Schwierige Diagnose, komplexe Behandlung
Ebenfalls gemeinsam ist vielen Betroffenen, dass sie oft lange auf eine korrekte Diagnose warten müssen. "Psychiatrisch tätige Therapeuten und Suchtfachleute arbeiten in der Regel unabhängig voneinander und kennen sich in der jeweils anderen Indikation nicht ausreichend aus", erklärt Hornung-Knobel. Es sei dann schwer, hinter den offenkundigen Symptomen der einen Erkrankung auch die andere zu entdecken. "Wir testen die Patienten daher konsequent auf psychiatrische Erkrankungen und führen bei jedem ein Drogenscreening durch", so Hornung-Knobel. Zudem baue man auf Angaben aus der Fremdanamnese.
Auch in der Behandlung wirkte sich das Nebeneinander der Versorgungssysteme lange Zeit ungünstig aus. Patienten verschwanden in einer psychiatrischen Klinik oder einer Suchtstation, um dann nach einem Suchtmittelrückfall oder einer psychiatrischen Verschlimmerung im anderen System wieder aufzutauchen, schreibt Niestrat. Ein möglicher Grund für den Drehtüreffekt: Es wurde immer nur einer der beiden Problemkomplexe therapiert mit zum Teil gegensätzlichen Behandlungsansätzen und –zielen.

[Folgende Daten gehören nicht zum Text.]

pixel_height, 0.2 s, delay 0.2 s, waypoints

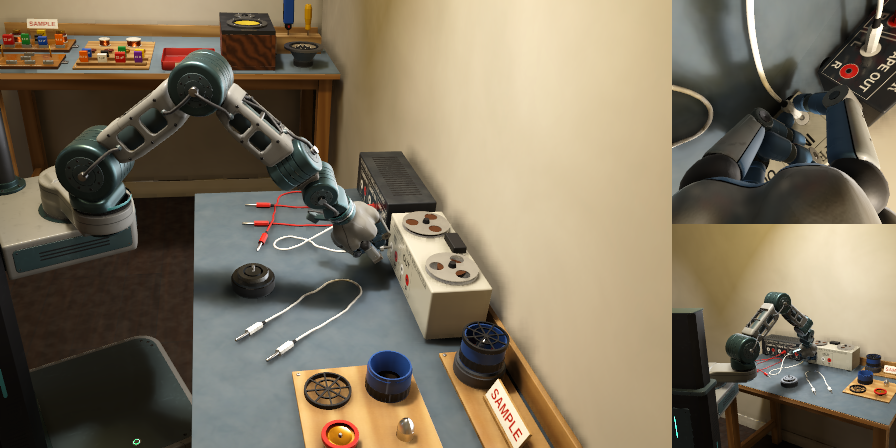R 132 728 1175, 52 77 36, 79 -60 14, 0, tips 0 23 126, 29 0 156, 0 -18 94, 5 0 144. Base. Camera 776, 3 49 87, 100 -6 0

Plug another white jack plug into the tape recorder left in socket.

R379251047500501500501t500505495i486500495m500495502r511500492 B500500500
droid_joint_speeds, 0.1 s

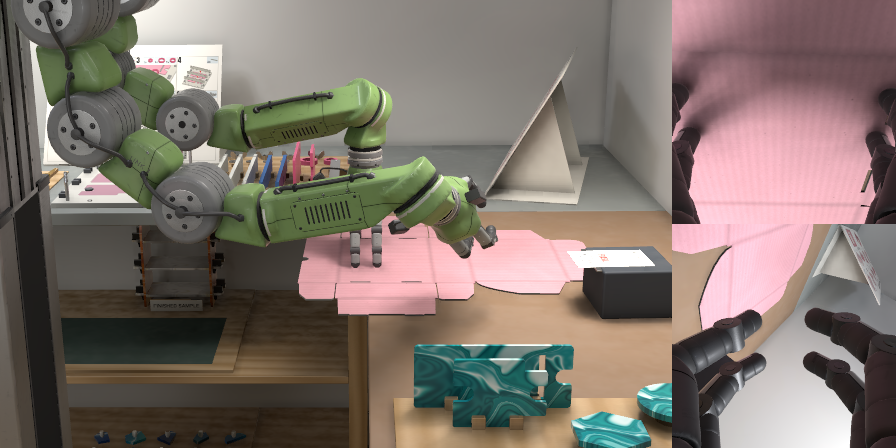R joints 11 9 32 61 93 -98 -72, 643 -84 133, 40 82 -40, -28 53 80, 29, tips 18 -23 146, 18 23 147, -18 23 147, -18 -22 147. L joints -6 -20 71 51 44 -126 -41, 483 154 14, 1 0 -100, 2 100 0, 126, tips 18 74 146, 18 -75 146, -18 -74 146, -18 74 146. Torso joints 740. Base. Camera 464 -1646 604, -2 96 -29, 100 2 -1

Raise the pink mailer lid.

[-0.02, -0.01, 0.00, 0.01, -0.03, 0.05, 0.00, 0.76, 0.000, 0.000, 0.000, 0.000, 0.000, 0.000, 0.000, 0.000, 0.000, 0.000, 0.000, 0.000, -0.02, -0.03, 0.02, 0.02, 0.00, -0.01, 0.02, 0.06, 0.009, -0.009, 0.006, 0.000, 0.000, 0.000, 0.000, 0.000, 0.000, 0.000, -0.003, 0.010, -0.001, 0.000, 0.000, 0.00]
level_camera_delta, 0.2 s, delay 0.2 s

Hornung-Knobel zufolge ist es vor allem die Suchterkrankung, die Behandlungserfolge gefährdet. "Denn während man die Psychose oft gut und stabil medikamentös einstellen kann, muss man bezüglich der Sucht immer mit einem Rückfall rechnen." Und der setzt nicht selten eine Spirale in Gang.

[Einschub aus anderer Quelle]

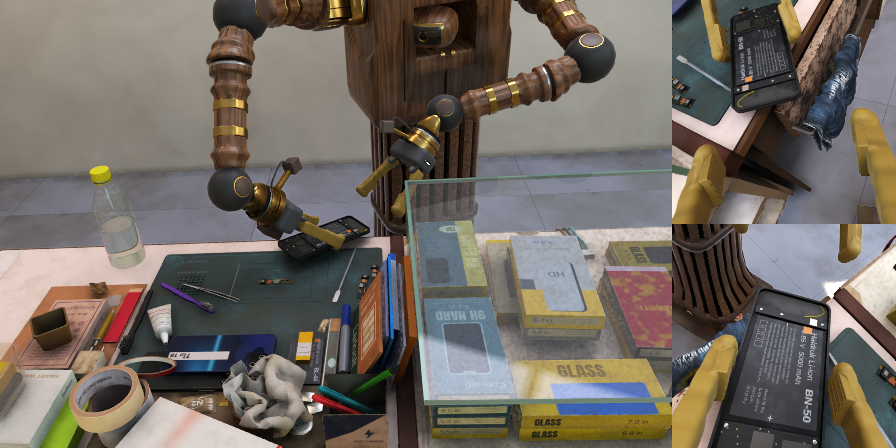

"Viele Patienten nehmen dann ihre antipsychotischen Medikamente nicht mehr, sie werden neuerlich von Ängsten und Wahnvorstellungen geplagt und sind wegen des Drogenkonsums gleichzeitig enthemmt und gewaltbereiter", weiß Hornung-Knobel aus Erfahrung. Eine Melange, die es in sich hat. "Schizophrene Patienten mit gleichzeitiger Suchterkrankung begehen 18 Mal häufiger Gewaltdelikte als schizophrene Patienten ohne diese Komorbidität."
Jung und ohne Abschluss
Am aussichtsreichsten gilt daher ein integrativer Ansatz, wie er im Klinikum München-Ost angeboten wird. Darin werden beide Störungen als gleichwertig angesehen und gleichzeitig behandelt., "Wichtigste Elemente sind eine geeignete Pharmakotherapie sowie Schulungen, Motivations-, Bewältigungs- und Verhaltenstrainings", sagt Hornung-Knobel. So lernen Patienten, psychisch belastende Situationen zu vermeiden oder zu meistern, mit aufkeimendem Suchtdruck fertig zu werden und im Supermarkt am Flaschenregal vorbeizugehen ohne zuzugreifen.

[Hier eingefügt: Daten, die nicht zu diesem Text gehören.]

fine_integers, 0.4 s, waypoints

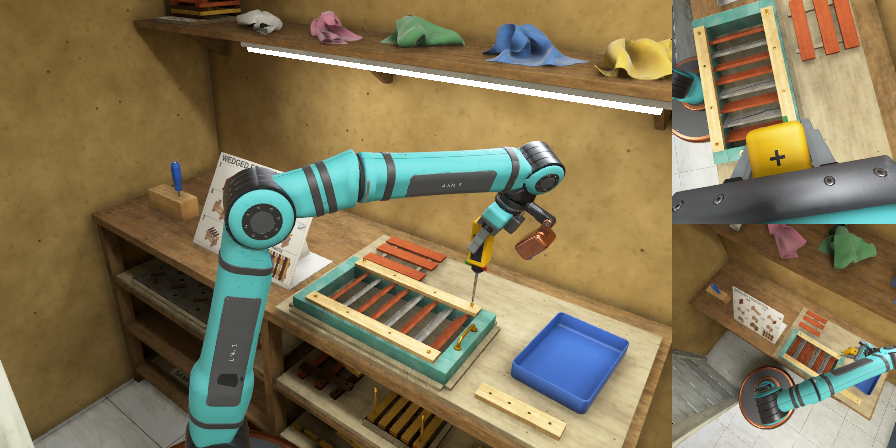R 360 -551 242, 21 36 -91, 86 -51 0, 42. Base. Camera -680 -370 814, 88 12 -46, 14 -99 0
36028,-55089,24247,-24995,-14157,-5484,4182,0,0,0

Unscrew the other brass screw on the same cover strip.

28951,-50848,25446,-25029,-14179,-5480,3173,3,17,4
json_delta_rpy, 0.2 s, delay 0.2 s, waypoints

Mittlerweile gibt es bundesweit einige Einrichtungen, die nach diesem Prinzip arbeiten. "Leider noch viel zu wenige", wie Hornung-Knobel betont. Erschwerend kommt hinzu, dass die Betroffenen immer jünger werden und mangels Schulabschluss und Berufsausbildung immer schwieriger zu resozialisieren sind.
"Jobs für gering Qualifizierte und Integrationsplätze sind Mangelware, stattdessen nehmen die Anforderungen und Belastungen zu", sagt Hornung-Knobel. "Gut möglich, dass Doppeldiagnosen die Kehrseite dieser gesellschaftlichen Entwicklung sind."